Gino Ravaioli e il "suo" Tempio

Rimini

La xilografia a più legni sulla copertina del numero di marzo 1947 de “La Piê”, la rassegna mensile d’illustrazione romagnola diretta da Aldo Spallicci viene così descritta sul retro: la figurazione zodiacale dell’Ariete, tratta da un bassorilievo marmoreo di Agostino di Duccio, nel Tempio Malatestiano di Rimini, dal nostro Gino Ravaioli, con la sua arte squisita e la sua tecnica perfetta. Il “segno” della primavera che ritorna, salvato dalla distruzione del monumento riminese, è di buon augurio per la rinascita, anche del paese, dalle sue molte rovine.

L’Ariete scolpito in marmo bianco, con la relativa costellazione incastonata fra le corna, è ben visibile nella terza formella in alto all’esterno del pilastro prossimale della cappella di San Girolamo, la terza di destra, detta anche “dei pianeti”.

Guida insostituibile per conoscere la vita e le opere di Gino Ravaioli (Rimini 1895-1982) sono i libri di Pier Giorgio Pasini, Storia di Rimini dal 1800 ai nostri giorni. L’arte e il patrimonio artistico archeologico (Bruno Ghigi Editore, Rimini, 1978), Gino Ravaioli, 1825-1982 e Novecento riminese, pittura a Rimini nella prima metà del secolo XX. Questi ultimi, cataloghi delle relative mostre da lui curate nel Museo della Città di Rimini nel 1996 e l’anno successivo, pubblicati da Editori Riminesi Associati, Rimini.

I rapporti di amicizia con Spallicci risalgono alla metà degli anni Venti, quando l’artista riminese stimolato da Adolfo De Carolis comincia a dedicarsi alla xilografia e incide le due matrici che realizzano la copertina di luglio 1924 de “La Piê”. Già in questa immagine delle Vele a pieno vento, racchiusa nella cornice di “zoie”, i decori scolpiti a prua e a poppa delle imbarcazioni romagnole, richiama un particolare dell’opera di Agostino di Duccio nella cappella dei pianeti nel Tempio Malatestiano. Si tratta del bassorilievo della prima formella in basso sulla parete esterna del pilastro distale che raffigura una panciuta “cocca” con le vele gonfie sul mare agitato davanti al porto di Rimini.

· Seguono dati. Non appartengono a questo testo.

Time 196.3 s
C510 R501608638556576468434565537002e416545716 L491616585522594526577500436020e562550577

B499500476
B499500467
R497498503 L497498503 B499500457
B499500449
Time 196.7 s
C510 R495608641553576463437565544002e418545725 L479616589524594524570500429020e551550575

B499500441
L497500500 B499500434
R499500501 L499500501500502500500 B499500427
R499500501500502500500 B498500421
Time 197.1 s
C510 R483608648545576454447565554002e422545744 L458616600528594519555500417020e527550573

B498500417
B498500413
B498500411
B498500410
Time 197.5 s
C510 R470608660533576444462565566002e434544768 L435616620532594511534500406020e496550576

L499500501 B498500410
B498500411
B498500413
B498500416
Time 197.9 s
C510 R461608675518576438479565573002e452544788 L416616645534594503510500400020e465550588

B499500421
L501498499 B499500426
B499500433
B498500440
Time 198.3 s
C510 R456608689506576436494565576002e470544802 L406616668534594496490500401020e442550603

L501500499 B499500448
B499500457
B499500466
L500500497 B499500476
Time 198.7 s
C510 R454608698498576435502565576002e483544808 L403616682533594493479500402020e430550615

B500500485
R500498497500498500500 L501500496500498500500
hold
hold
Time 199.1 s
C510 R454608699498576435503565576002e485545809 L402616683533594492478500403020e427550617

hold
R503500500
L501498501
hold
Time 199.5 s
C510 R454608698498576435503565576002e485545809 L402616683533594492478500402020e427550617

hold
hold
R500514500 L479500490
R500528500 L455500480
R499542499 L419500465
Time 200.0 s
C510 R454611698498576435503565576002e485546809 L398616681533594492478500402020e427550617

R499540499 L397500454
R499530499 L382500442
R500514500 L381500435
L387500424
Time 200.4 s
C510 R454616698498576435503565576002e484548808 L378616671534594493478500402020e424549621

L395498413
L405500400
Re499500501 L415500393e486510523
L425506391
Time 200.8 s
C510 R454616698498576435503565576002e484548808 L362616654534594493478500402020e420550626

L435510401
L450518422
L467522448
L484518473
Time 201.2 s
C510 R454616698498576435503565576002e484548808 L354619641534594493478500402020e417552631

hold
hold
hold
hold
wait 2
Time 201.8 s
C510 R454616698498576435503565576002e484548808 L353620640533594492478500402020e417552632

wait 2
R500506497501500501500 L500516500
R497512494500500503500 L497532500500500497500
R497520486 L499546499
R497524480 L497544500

La straordinaria veduta quattrocentesca della città in secondo piano, ricca di dettagli relativi al Ponte di Tiberio sul fiume Marecchia, alla Rocca, alle mura malatestiane e ai colli che le fanno da corona, diventerà la grande tavola fuori testo Rimini nel secolo XV, che compare sul numero di Agosto 1947. Dallo stesso capolavoro dello scultore fiorentino, Ravaioli ricava anche la copertina di luglio 1952, una xilografia a 2 legni, titolata “E granzlon”, una grossa granseola come quella che incombe sulla città a simboleggiare la costellazione del Cancro, segno zodiacale di Sigismondo Malatesta, signore della città.

Alla serie di “legni malatestiani” dedicati riservati alla rivista “La Piê”, va aggiunto il putto malatestiano, in realtà il particolare di un angelo musicante della seconda cappella di destra dedicata a San Michele Arcangelo, che fa parte delle dieci incisioni comprese nella cartella di febbraio 1925 della rivista “Xilografia” edita dal faentino Francesco Nonni.

Quella di Ravaioli per il capolavoro albertiano è una sorta di “attrazione fatale” che lo coinvolge come artista e anche “ufficialmente” nelle dispute sulla sua ricostruzione dopo il grave danneggiamento subito dai bombardamenti dell’ultima guerra, in qualità di ispettore onorario ai monumenti di Rimini.

Tecnicamente la sgorbia dell’artista si rivela molto decisa e sicura nell’incidere il legno in profondità per ottenere chiaroscuri molto contrastati e immagini fortemente espressive. Una curiosità è la ripresa delle raffigurazioni sulla matrice sempre orientate come lo sono in realtà, facendole così risultare speculari sulla stampa.